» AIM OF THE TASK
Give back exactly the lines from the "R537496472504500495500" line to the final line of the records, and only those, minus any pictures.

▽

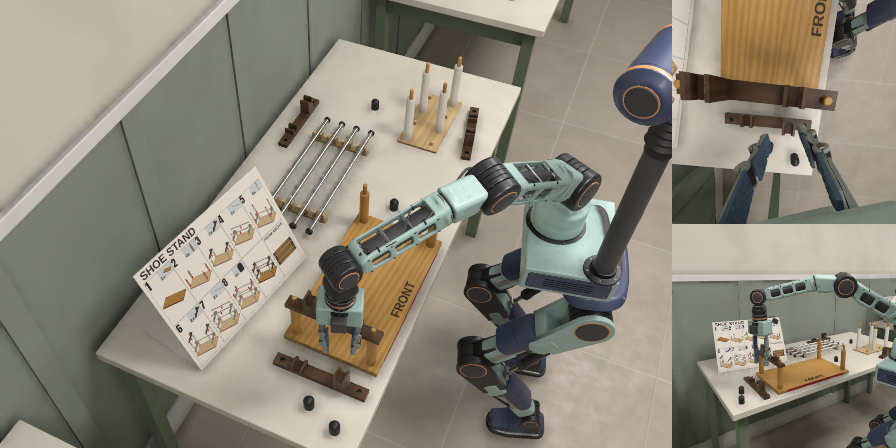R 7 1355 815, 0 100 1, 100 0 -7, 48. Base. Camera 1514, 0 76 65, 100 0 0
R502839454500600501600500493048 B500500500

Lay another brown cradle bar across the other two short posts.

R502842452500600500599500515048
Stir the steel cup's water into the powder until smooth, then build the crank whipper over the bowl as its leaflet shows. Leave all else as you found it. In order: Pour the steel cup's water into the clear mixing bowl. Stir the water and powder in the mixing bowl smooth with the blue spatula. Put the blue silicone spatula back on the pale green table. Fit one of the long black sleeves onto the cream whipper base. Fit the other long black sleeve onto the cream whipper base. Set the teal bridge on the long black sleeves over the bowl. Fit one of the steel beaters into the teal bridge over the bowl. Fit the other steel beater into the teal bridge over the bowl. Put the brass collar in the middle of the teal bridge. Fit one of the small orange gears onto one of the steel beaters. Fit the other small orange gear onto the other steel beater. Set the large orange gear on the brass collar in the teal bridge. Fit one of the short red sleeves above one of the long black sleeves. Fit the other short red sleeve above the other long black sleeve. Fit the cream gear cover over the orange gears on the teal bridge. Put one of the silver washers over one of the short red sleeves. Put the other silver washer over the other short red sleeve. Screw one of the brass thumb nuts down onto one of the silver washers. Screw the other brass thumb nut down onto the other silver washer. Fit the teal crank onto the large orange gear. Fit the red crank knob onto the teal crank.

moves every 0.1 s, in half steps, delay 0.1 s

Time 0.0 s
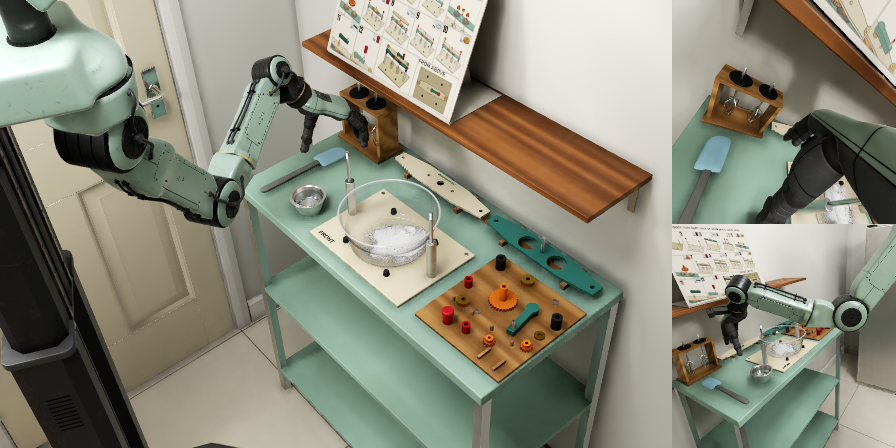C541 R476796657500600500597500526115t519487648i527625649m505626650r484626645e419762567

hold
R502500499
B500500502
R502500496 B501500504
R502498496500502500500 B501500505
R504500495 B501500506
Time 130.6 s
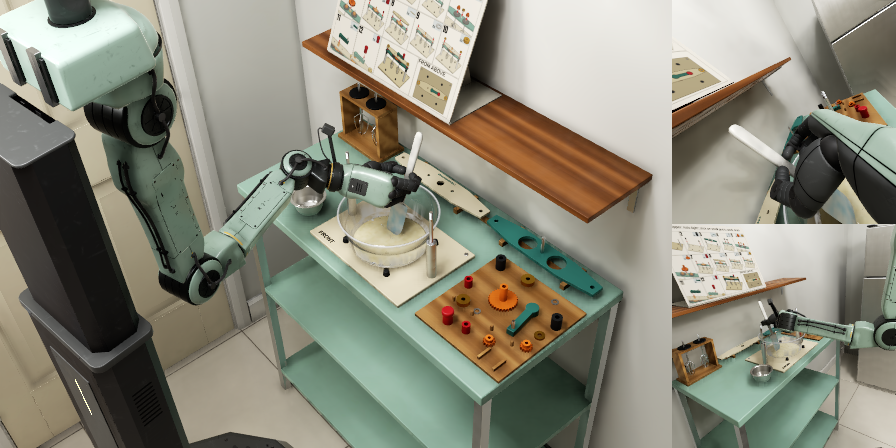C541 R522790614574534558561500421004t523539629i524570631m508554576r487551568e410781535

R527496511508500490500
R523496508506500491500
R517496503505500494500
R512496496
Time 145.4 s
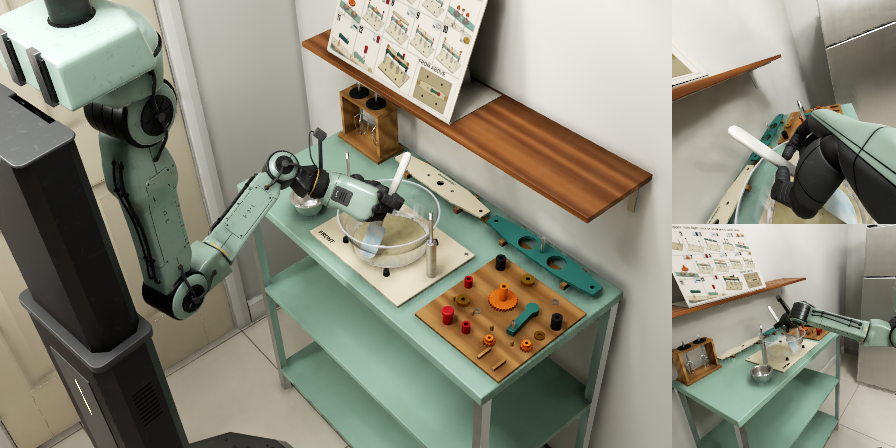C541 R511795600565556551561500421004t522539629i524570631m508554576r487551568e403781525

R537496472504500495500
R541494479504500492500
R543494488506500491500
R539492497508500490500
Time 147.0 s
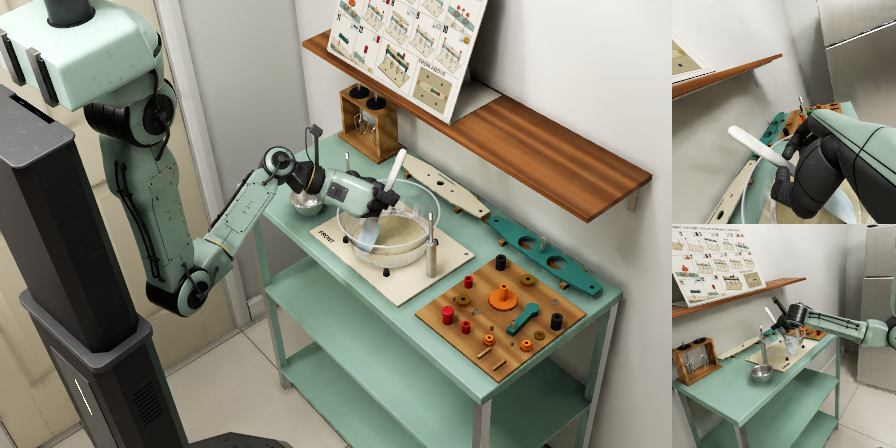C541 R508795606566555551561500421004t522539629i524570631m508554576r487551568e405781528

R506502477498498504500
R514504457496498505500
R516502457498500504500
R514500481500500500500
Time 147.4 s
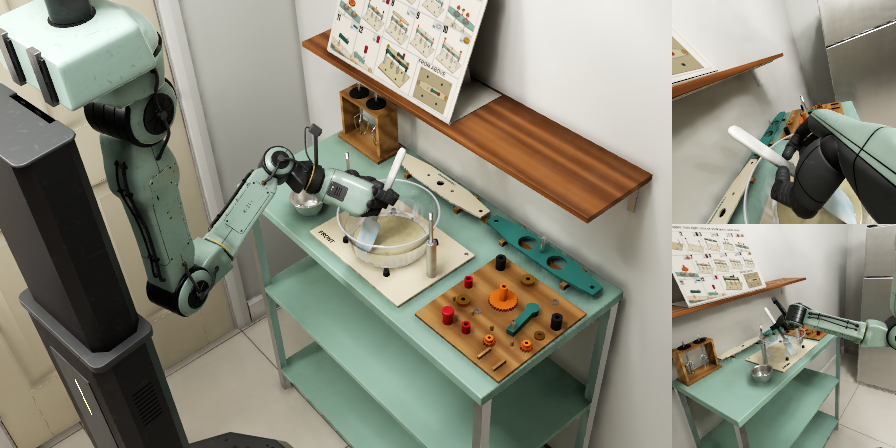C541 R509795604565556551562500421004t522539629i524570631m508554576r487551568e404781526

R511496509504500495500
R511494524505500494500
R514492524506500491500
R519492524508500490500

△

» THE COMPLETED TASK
R537496472504500495500
R541494479504500492500
R543494488506500491500
R539492497508500490500
Time 147.0 s
C541 R508795606566555551561500421004t522539629i524570631m508554576r487551568e405781528

R506502477498498504500
R514504457496498505500
R516502457498500504500
R514500481500500500500
Time 147.4 s
C541 R509795604565556551562500421004t522539629i524570631m508554576r487551568e404781526

R511496509504500495500
R511494524505500494500
R514492524506500491500
R519492524508500490500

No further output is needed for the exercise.